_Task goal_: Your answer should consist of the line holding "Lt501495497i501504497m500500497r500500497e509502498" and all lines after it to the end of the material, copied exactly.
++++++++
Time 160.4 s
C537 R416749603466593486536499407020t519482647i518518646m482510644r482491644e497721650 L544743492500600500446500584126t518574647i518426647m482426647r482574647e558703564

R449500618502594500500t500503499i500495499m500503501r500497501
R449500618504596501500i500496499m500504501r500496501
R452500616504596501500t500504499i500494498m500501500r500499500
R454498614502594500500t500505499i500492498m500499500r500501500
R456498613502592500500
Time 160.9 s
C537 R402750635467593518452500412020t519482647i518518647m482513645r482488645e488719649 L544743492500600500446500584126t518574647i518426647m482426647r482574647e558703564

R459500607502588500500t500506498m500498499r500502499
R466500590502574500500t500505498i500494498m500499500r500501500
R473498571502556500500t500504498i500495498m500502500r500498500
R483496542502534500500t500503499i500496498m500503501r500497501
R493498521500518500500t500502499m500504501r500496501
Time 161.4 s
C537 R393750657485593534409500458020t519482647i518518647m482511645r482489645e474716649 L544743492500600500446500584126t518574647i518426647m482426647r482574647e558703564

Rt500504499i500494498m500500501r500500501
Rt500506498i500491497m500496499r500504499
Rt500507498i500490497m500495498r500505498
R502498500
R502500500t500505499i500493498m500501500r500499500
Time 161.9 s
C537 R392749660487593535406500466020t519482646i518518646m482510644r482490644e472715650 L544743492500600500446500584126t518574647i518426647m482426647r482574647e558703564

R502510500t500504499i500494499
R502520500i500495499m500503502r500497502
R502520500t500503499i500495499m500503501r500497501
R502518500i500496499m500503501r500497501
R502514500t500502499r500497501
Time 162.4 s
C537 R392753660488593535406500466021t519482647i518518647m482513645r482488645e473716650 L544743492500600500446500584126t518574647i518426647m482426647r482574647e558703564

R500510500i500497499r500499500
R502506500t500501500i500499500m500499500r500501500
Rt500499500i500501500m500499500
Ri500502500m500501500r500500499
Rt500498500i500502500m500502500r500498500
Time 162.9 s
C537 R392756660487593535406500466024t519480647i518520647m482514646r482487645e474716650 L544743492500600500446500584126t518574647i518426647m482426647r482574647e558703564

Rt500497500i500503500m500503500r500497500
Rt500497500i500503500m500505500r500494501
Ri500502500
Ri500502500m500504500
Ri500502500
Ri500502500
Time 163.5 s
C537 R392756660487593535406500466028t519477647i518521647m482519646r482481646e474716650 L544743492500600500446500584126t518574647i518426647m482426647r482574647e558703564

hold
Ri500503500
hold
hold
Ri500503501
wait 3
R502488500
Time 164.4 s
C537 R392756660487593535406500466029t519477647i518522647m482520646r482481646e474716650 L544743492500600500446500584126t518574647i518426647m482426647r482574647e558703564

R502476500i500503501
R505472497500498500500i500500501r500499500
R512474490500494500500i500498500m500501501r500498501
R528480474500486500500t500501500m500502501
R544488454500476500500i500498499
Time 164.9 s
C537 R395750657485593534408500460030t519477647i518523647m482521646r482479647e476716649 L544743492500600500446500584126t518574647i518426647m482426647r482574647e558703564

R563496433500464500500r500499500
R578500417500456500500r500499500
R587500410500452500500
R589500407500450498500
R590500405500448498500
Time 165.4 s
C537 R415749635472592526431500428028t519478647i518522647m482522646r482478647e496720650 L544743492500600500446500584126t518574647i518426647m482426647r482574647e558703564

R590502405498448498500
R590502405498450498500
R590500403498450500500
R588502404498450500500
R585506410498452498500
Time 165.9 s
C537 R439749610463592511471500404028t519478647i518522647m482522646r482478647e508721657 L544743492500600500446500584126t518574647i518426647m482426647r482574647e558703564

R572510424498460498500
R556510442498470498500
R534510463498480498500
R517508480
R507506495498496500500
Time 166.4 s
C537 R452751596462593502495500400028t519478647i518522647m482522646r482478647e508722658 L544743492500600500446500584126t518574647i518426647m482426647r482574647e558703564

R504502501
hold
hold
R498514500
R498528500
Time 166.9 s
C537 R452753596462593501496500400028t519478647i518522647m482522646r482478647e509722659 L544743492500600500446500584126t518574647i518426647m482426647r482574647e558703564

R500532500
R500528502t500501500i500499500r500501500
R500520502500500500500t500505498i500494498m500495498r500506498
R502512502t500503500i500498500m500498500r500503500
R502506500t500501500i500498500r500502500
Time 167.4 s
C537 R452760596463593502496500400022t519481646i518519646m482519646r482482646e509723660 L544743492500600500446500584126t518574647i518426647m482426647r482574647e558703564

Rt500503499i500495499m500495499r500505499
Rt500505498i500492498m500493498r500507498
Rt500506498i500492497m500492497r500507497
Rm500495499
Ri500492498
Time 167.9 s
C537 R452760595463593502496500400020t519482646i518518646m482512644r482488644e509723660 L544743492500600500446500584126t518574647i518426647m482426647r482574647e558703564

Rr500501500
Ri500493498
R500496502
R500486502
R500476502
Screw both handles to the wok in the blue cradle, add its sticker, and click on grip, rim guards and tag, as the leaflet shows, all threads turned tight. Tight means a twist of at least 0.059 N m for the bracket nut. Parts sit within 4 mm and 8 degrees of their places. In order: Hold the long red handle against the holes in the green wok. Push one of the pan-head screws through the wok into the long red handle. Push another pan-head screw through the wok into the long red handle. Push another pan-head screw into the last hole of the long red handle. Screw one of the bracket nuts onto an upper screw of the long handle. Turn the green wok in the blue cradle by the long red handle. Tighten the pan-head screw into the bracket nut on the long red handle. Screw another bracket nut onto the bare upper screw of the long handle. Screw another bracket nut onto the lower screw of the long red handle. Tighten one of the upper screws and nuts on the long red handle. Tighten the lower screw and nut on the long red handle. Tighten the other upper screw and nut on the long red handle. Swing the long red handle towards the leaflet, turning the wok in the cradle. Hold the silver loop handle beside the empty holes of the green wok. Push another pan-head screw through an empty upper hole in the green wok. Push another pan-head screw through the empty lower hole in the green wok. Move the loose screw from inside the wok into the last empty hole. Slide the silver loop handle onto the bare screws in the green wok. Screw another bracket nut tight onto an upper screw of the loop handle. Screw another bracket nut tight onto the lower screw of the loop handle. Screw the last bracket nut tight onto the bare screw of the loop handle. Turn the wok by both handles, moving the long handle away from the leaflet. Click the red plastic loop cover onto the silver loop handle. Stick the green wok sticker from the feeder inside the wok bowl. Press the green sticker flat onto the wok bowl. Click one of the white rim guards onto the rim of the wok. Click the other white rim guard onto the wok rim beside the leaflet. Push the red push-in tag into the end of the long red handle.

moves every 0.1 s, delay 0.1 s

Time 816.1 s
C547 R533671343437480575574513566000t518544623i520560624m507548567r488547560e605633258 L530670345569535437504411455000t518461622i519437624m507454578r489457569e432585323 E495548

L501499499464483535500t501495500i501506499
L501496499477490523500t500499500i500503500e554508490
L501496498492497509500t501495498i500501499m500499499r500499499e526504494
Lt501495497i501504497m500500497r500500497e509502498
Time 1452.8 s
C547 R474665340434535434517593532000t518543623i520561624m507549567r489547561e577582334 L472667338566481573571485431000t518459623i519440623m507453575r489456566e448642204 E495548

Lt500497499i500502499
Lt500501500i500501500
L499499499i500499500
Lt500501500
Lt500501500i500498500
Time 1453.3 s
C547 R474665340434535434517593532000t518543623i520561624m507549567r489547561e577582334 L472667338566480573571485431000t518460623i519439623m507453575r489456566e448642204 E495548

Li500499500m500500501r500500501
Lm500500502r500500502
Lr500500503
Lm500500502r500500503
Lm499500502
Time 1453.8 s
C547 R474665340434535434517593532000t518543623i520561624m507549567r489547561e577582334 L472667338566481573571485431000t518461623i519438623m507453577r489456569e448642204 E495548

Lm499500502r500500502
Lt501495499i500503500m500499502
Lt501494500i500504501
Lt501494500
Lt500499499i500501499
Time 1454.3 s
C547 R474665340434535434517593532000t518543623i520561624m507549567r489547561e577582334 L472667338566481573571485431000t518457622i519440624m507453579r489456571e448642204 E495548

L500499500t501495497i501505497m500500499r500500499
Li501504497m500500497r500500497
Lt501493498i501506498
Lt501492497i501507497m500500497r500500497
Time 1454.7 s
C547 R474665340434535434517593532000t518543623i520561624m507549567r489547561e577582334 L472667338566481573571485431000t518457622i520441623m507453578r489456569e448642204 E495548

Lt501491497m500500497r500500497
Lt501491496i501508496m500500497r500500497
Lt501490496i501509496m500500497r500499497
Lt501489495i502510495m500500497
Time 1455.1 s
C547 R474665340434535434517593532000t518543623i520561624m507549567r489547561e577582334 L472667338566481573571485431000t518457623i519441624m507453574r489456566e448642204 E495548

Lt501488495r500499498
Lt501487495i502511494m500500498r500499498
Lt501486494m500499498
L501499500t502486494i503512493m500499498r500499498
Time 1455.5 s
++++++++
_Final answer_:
Lt501495497i501504497m500500497r500500497e509502498
Time 1452.8 s
C547 R474665340434535434517593532000t518543623i520561624m507549567r489547561e577582334 L472667338566481573571485431000t518459623i519440623m507453575r489456566e448642204 E495548

Lt500497499i500502499
Lt500501500i500501500
L499499499i500499500
Lt500501500
Lt500501500i500498500
Time 1453.3 s
C547 R474665340434535434517593532000t518543623i520561624m507549567r489547561e577582334 L472667338566480573571485431000t518460623i519439623m507453575r489456566e448642204 E495548

Li500499500m500500501r500500501
Lm500500502r500500502
Lr500500503
Lm500500502r500500503
Lm499500502
Time 1453.8 s
C547 R474665340434535434517593532000t518543623i520561624m507549567r489547561e577582334 L472667338566481573571485431000t518461623i519438623m507453577r489456569e448642204 E495548

Lm499500502r500500502
Lt501495499i500503500m500499502
Lt501494500i500504501
Lt501494500
Lt500499499i500501499
Time 1454.3 s
C547 R474665340434535434517593532000t518543623i520561624m507549567r489547561e577582334 L472667338566481573571485431000t518457622i519440624m507453579r489456571e448642204 E495548

L500499500t501495497i501505497m500500499r500500499
Li501504497m500500497r500500497
Lt501493498i501506498
Lt501492497i501507497m500500497r500500497
Time 1454.7 s
C547 R474665340434535434517593532000t518543623i520561624m507549567r489547561e577582334 L472667338566481573571485431000t518457622i520441623m507453578r489456569e448642204 E495548

Lt501491497m500500497r500500497
Lt501491496i501508496m500500497r500500497
Lt501490496i501509496m500500497r500499497
Lt501489495i502510495m500500497
Time 1455.1 s
C547 R474665340434535434517593532000t518543623i520561624m507549567r489547561e577582334 L472667338566481573571485431000t518457623i519441624m507453574r489456566e448642204 E495548

Lt501488495r500499498
Lt501487495i502511494m500500498r500499498
Lt501486494m500499498
L501499500t502486494i503512493m500499498r500499498
Time 1455.5 s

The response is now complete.